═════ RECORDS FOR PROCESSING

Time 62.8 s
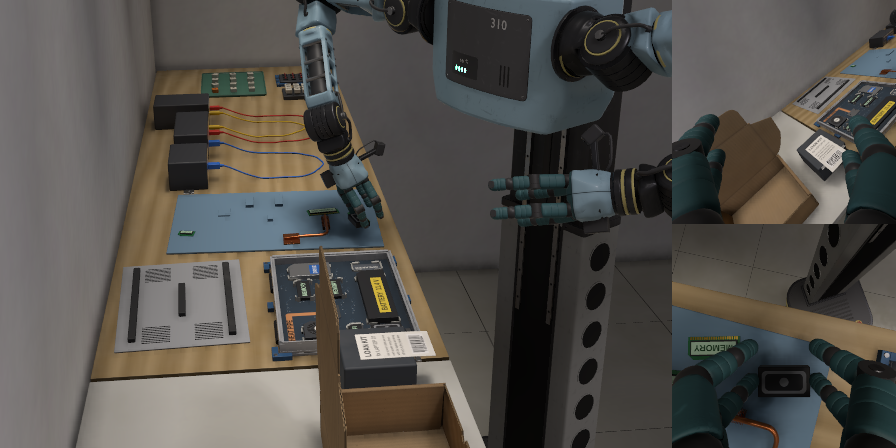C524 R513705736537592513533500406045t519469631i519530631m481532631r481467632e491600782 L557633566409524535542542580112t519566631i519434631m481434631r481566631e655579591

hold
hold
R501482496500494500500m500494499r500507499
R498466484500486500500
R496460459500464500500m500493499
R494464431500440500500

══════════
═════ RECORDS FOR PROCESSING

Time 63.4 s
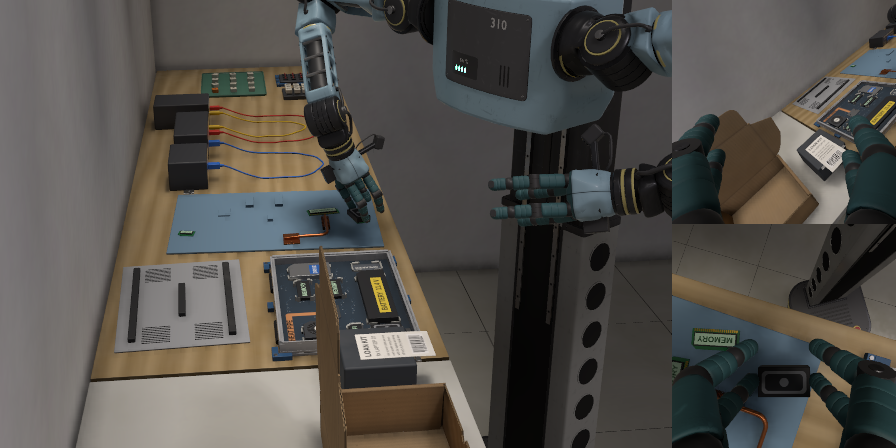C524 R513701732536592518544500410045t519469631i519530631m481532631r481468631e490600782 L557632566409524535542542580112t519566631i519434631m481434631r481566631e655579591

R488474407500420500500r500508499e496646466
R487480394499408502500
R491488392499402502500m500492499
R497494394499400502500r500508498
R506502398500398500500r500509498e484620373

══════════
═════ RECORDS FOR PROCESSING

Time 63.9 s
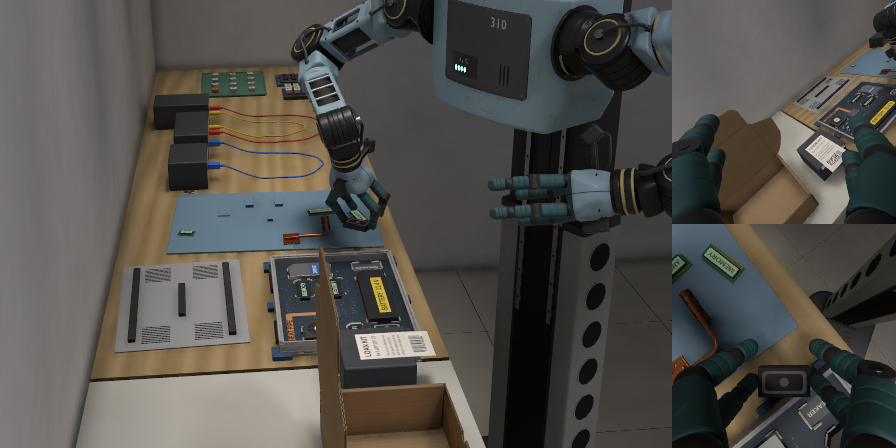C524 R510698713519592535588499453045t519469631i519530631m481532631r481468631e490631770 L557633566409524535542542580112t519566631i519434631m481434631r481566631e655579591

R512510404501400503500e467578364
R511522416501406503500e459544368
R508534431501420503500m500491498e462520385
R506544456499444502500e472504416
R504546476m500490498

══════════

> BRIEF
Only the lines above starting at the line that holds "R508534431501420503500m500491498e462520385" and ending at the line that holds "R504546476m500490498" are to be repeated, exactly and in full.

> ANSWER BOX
R508534431501420503500m500491498e462520385
R506544456499444502500e472504416
R504546476m500490498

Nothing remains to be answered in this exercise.